AutoEncoderToolkit.jl aims to provide the set of necessary tools to study the geometry of the latent space in the context of variational autoencoders generative models.

Note

This is very much work in progress. As always, contributions are welcome!

A word on Riemannian geometry

In what follows we will give a very short primer on some relevant concepts in differential geometry. This includes some basic definitions and concepts along with what we consider intuitive explanations of the concepts. We trade rigor for accessibility, so if you are looking for a more formal treatment, this is not the place.

Note

These notes are partially based on the 2022 paper by Chadebec et al. [2].
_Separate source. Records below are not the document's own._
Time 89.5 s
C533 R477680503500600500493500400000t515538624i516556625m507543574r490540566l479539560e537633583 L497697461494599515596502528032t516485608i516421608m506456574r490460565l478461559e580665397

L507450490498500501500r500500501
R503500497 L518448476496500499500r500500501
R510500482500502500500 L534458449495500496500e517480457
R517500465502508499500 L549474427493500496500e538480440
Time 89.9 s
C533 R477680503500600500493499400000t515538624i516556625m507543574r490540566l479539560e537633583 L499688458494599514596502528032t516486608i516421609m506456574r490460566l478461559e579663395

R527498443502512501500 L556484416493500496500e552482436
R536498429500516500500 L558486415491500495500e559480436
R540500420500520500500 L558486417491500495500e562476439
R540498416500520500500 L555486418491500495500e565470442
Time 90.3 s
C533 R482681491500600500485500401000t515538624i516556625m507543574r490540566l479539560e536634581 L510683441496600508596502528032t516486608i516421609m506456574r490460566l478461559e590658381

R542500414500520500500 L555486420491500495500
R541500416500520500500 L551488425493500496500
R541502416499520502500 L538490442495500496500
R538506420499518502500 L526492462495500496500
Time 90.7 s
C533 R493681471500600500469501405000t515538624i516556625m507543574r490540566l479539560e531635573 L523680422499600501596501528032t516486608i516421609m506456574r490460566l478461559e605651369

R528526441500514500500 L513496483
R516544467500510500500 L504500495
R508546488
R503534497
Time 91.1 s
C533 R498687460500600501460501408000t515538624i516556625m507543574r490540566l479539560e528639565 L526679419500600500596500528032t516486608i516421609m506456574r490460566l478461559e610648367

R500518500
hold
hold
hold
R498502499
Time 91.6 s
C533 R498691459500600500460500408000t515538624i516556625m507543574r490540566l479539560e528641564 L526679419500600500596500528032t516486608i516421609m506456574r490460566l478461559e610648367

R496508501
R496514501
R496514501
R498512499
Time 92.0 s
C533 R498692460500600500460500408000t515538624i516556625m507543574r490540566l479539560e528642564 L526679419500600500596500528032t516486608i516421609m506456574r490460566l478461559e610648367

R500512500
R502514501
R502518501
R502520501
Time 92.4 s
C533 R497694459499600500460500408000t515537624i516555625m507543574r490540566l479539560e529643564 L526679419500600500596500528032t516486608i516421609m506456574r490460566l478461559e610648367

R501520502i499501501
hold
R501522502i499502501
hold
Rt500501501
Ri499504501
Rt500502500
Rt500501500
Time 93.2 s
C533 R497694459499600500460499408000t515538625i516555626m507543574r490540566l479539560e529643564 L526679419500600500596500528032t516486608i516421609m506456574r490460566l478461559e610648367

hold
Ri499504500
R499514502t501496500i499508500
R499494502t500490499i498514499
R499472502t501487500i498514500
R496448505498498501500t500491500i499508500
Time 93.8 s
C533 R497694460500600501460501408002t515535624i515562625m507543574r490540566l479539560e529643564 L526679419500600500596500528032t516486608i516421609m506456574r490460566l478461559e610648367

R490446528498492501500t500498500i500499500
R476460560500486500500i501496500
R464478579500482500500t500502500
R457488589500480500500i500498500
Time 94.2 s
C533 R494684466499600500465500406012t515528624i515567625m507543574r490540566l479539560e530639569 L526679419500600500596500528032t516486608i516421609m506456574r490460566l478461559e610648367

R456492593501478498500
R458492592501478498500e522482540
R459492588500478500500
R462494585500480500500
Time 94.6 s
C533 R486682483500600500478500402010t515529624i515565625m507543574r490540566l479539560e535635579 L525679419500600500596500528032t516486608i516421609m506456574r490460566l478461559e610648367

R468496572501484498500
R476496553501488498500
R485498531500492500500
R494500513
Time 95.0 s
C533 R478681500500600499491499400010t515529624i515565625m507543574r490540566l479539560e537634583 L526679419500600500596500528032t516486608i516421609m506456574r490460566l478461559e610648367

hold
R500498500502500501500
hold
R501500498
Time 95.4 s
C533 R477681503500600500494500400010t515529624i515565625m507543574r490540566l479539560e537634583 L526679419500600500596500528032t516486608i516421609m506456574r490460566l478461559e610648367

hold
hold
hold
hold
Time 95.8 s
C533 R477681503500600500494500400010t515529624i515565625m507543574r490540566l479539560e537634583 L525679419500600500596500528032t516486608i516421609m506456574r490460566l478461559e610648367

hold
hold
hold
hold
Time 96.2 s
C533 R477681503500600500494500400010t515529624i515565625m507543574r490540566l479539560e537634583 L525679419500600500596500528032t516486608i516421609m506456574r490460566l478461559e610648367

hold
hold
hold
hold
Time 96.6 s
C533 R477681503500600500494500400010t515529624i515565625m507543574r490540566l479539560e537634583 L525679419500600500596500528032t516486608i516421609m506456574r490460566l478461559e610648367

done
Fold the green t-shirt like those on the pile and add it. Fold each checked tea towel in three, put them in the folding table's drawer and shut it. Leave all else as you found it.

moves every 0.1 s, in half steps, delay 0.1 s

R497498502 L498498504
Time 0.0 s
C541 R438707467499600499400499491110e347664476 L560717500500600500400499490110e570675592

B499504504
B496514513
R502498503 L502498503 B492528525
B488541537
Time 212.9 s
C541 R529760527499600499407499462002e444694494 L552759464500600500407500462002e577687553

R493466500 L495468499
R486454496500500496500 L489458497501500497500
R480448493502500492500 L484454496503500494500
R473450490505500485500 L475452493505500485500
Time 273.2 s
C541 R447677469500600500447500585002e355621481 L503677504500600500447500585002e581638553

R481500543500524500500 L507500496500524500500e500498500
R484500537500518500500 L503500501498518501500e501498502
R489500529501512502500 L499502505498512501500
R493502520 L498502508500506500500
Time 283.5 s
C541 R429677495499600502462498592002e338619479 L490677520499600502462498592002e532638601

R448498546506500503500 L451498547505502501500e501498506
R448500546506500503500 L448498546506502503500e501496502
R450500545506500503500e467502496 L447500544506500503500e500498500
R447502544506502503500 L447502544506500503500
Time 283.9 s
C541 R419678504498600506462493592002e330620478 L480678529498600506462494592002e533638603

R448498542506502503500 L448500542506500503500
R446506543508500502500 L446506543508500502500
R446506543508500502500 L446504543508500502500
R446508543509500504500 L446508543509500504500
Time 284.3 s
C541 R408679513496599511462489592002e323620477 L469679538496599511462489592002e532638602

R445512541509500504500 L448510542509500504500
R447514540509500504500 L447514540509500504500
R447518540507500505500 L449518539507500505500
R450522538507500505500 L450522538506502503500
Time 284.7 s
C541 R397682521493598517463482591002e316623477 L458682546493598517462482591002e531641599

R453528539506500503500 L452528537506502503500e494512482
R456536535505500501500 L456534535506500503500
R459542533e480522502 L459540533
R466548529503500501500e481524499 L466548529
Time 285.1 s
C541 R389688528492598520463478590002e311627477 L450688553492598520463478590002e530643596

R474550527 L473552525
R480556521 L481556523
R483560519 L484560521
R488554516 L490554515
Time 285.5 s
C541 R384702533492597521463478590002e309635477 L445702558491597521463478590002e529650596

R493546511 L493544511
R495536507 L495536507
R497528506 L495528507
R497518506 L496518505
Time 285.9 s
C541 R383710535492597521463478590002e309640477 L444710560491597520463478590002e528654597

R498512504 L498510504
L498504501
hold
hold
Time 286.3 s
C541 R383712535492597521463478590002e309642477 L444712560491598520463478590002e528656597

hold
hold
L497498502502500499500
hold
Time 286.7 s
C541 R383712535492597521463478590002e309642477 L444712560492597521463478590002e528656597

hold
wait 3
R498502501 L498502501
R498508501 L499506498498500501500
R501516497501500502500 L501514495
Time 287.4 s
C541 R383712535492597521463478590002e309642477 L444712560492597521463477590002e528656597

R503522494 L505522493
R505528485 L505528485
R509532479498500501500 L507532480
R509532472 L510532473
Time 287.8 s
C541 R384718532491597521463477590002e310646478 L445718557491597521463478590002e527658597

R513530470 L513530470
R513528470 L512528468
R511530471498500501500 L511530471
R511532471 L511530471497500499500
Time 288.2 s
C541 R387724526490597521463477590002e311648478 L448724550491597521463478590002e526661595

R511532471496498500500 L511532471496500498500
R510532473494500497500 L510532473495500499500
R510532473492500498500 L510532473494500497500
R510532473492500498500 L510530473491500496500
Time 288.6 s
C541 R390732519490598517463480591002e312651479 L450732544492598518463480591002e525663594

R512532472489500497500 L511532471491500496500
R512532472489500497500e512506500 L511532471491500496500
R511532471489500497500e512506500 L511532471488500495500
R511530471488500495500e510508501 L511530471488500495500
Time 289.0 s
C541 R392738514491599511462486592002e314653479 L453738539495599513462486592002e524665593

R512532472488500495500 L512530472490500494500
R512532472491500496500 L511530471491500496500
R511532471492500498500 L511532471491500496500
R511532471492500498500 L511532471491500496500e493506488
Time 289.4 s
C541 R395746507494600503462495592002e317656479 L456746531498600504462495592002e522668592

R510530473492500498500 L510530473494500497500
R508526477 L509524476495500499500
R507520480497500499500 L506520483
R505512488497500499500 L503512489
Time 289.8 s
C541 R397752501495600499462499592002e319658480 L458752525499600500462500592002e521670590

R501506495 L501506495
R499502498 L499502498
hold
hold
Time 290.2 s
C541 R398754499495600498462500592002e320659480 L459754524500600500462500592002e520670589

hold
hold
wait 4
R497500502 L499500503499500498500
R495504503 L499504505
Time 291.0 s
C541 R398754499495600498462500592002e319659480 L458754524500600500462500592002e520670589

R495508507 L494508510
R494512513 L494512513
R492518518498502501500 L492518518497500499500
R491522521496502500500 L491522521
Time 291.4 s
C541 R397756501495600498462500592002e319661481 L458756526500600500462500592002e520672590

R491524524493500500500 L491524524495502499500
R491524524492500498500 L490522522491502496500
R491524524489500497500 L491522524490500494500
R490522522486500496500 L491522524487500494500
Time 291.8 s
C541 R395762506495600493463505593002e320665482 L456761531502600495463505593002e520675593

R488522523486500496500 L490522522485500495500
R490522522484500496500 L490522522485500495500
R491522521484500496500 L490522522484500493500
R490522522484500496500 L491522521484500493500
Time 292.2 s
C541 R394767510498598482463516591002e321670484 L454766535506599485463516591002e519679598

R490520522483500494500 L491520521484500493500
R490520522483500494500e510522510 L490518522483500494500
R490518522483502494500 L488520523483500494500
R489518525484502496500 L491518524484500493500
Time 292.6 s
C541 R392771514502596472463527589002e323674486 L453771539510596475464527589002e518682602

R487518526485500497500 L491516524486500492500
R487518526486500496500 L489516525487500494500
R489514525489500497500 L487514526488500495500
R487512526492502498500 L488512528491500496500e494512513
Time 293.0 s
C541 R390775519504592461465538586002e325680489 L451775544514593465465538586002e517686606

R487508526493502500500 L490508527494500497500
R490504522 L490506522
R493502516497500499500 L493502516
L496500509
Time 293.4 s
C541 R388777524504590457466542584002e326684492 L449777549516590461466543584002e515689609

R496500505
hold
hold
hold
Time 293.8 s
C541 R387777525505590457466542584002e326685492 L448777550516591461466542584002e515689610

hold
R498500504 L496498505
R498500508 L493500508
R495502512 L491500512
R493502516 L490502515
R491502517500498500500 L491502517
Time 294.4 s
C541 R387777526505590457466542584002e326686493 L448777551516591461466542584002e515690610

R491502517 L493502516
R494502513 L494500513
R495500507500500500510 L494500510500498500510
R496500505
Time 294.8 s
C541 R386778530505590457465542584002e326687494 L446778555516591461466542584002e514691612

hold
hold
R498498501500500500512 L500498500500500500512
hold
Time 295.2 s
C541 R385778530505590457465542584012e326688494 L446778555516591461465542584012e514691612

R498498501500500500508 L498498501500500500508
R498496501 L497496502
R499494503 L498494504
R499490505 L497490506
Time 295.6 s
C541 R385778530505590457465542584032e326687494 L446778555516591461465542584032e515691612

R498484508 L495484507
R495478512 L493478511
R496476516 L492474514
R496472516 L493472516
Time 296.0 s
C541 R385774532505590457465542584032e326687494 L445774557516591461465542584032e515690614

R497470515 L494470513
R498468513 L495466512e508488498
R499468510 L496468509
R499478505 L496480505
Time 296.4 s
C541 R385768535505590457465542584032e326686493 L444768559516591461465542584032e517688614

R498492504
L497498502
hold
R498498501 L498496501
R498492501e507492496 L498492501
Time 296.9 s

A $d$-dimensional manifold $\mathcal{M}$ is a manifold that is locally homeomorphic to a $d$-dimensional Euclidean space. This means that the manifold–some surface or high-dimensional shape–when observed from really close, can be stretched or bent without tearing or gluing it to make it resemble regular Euclidean space.

If the manifold is differentiable, it possesses a tangent space $T_z$ at any point $z \in \mathcal{M}$ composed of the tangent vectors of the curves passing by $z$.

If the manifold $\mathcal{M}$ is equipped with a smooth inner product,

\[g: z \rightarrow \langle \cdot \mid \cdot \rangle_z, \tag{1}\]

defined on the tangent space $T_z$ for any $z \in \mathcal{M}$, then $\mathcal{M}$ is a Riemannian manifold and $g$ is the associated Riemannian metric. With this, a local representation of $g$ at any point $z$ is given by the positive definite matrix $\mathbf{G}(z)$.

A chart (fancy name for a coordinate system) $(U, \phi)$ provides a homeomorphic mapping between an open set $U$ of the manifold and an open set $V$ of Euclidean space. This means that there is a way to bend and stretch any segment of the manifold to make it look like a segment of Euclidean space. Therefore, given a point $z \in U$, a chart–its coordinate–$\phi: (z_1, z_2, \ldots, z_d)$ induces a basis $\{\partial_{z_1}, \partial_{z_2}, \ldots, \partial_{z_d}\}$ on the tangent space $T_z \mathcal{M}$. In other words, the partial derivatives of the manifold with respect to the dimensions form a basis (think of $\hat{i}, \hat{j}, \hat{k}$ in 3D space) for the tangent space at that point. Hence, the metric–a "position-dependent scale-bar"–of a Riemannian manifold can be locally represented at $\phi$ as a positive definite matrix $\mathbf{G}(z)$ with components $g_{ij}(z)$ of the form

\[g_{ij}(z) = \langle \partial_{z_i} \mid \partial_{z_j} \rangle_z. \tag{2}\]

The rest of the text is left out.